Durante ese invierno, allá donde Laila mirara, sólo veía paredes. Recordaba con añoranza los espacios abiertos de su infancia, la época en que asistía a los torneos de buzkashi con babi e iba de compras a Mandaii con mammy, cuando corría libremente por la calle y hablaba de chicos con Giti y Hasina. Recordaba la época en la que se sentaba con Tariq sobre los tréboles a orillas de algún arroyo, mientras los dos intercambiaban acertijos y caramelos contemplando la puesta de sol.

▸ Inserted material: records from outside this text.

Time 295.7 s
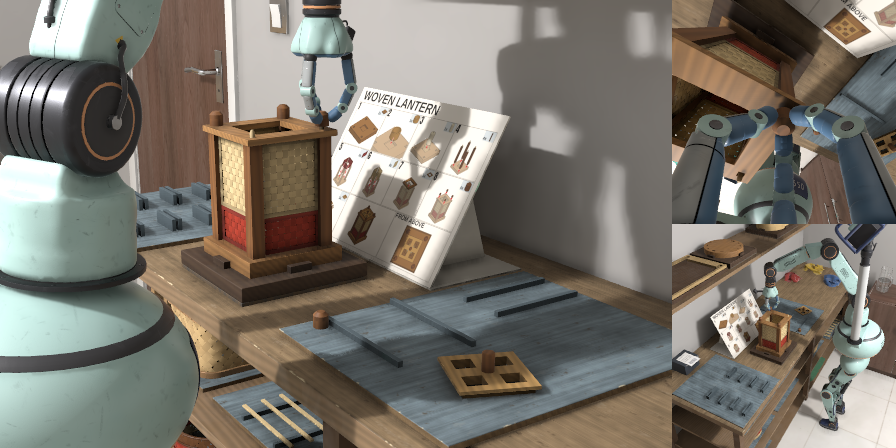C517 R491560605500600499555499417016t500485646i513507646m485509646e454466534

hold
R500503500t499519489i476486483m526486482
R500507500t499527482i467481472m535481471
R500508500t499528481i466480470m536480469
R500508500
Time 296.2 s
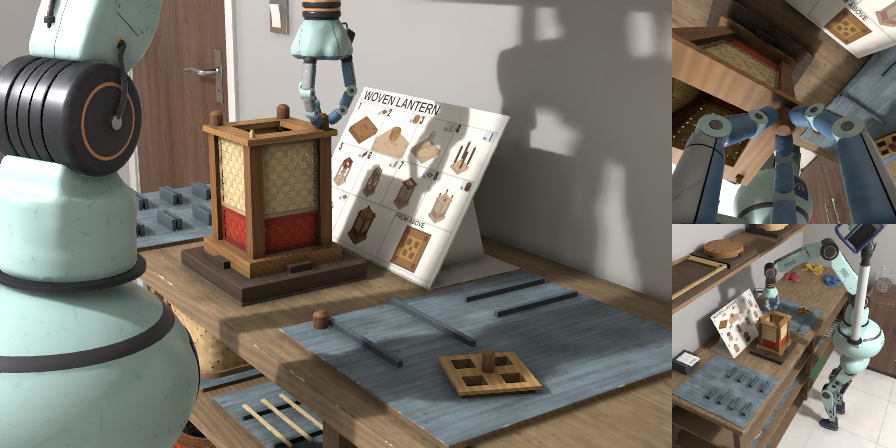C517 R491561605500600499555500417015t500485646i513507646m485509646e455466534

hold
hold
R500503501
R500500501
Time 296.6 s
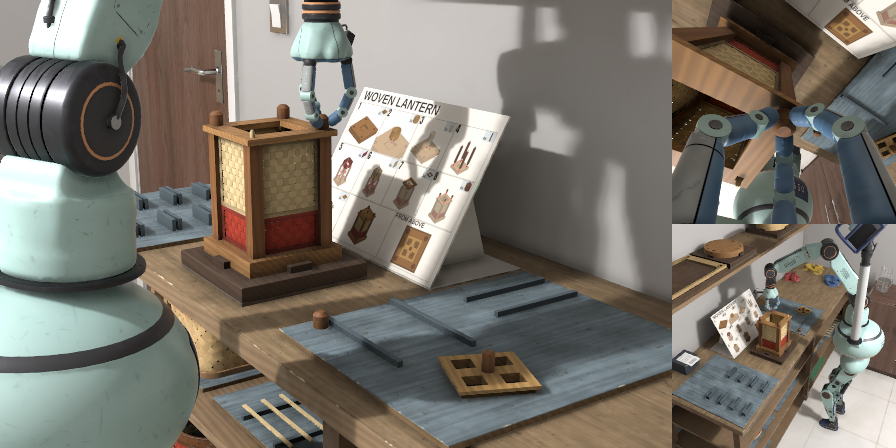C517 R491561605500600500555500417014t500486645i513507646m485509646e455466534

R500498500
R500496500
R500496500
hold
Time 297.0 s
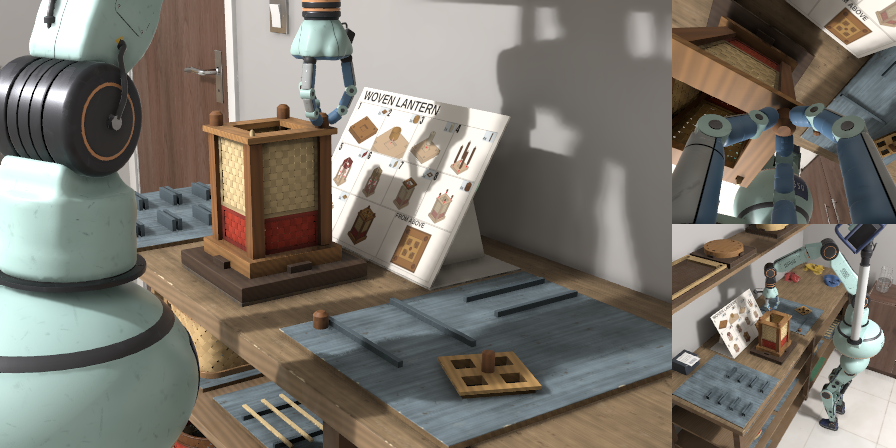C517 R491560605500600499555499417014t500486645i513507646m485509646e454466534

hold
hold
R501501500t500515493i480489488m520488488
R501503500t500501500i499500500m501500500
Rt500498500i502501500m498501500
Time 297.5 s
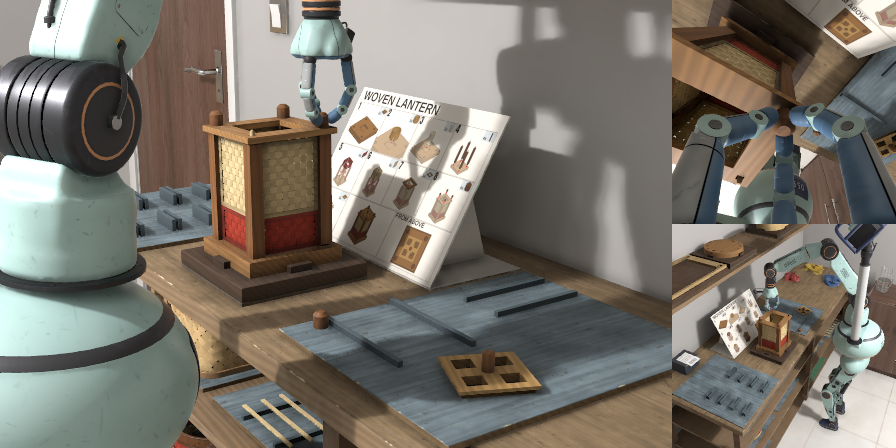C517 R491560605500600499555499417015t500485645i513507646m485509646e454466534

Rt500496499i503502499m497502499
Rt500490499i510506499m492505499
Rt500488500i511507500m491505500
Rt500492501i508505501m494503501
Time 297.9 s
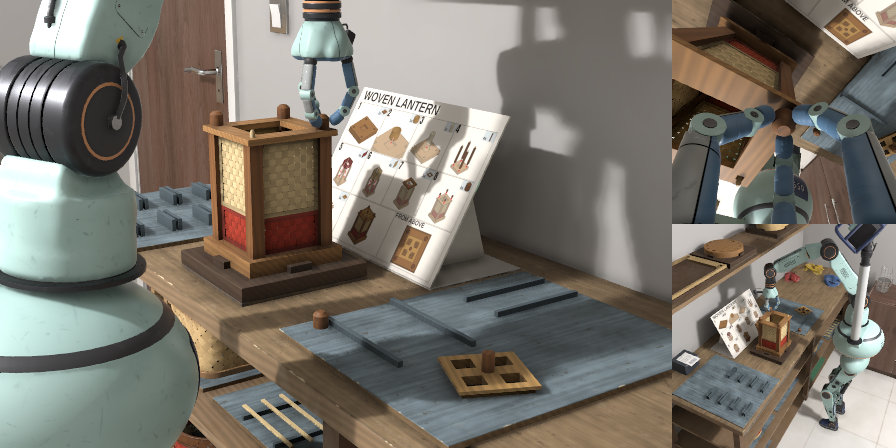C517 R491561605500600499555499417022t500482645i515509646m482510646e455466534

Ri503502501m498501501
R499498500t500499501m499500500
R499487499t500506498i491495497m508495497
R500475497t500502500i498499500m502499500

Pero recordar a Tariq era peligroso porque, sin poder remediarlo, enseguida lo veía tumbado en una cama, lejos de casa, con tubos atravesándole el cuerpo quemado. Una profunda congoja le oprimía entonces el pecho, dejándola paralizada, al tiempo que la bilis le quemaba la garganta. Las piernas le fallaban y tenía que buscar un asidero para no caer.

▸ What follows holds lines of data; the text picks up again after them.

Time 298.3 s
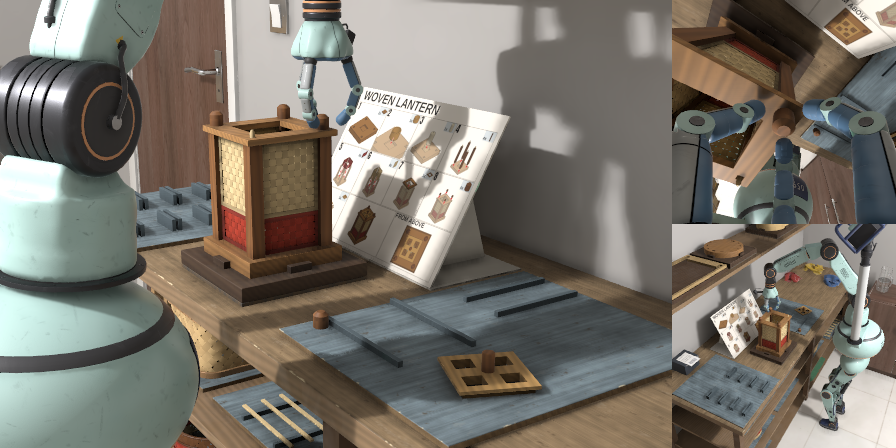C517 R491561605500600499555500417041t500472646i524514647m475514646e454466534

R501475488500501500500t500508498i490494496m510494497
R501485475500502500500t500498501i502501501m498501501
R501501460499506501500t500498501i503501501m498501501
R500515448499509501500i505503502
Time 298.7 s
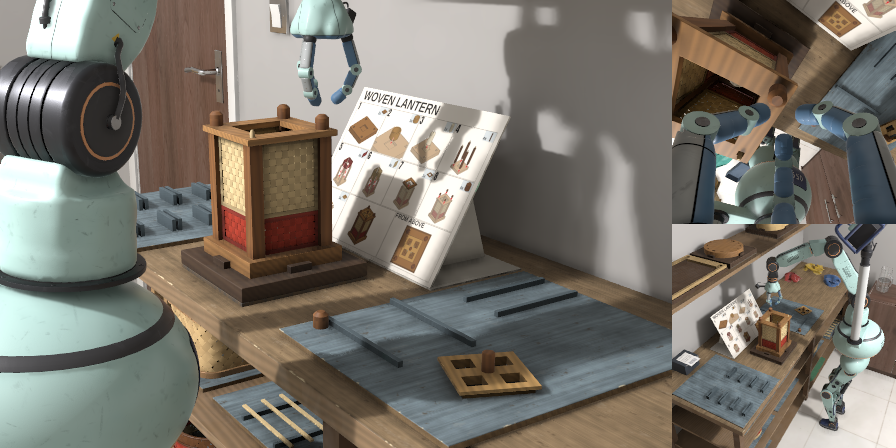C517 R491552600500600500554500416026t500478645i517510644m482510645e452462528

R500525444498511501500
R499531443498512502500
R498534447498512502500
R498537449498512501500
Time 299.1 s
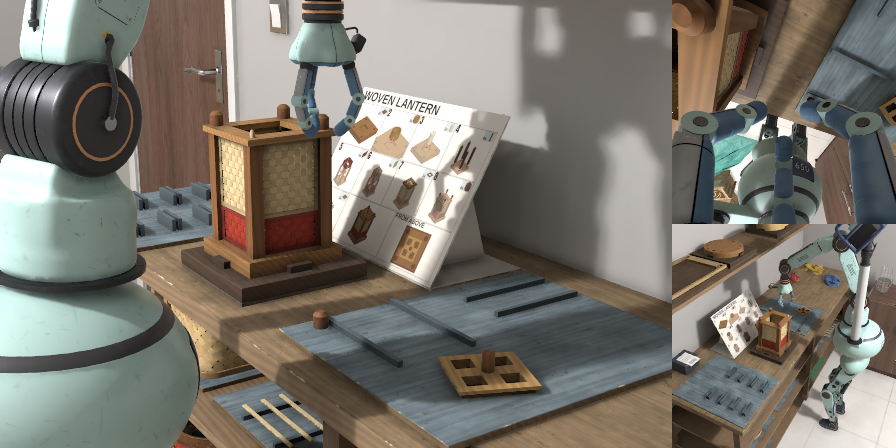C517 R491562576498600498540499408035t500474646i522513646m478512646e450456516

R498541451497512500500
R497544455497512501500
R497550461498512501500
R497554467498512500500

Laila pasó el invierno de 1992 barriendo la casa, frotando las paredes de color calabaza del dormitorio que compartía con Rashid, y lavando la ropa en el patio en un gran lagaan de cobre. A veces se veía a sí misma como suspendida sobre su propio cuerpo, se veía arrodillada sobre el borde del lagaan, arremangada hasta los codos, con las manos irritadas y escurriendo una de las camisetas de Rashid. Se sentía perdida entonces, como si fuera la única superviviente de un naufragio y se hallara en el agua sin tierra a la vista, sola ante la inmensidad del mar.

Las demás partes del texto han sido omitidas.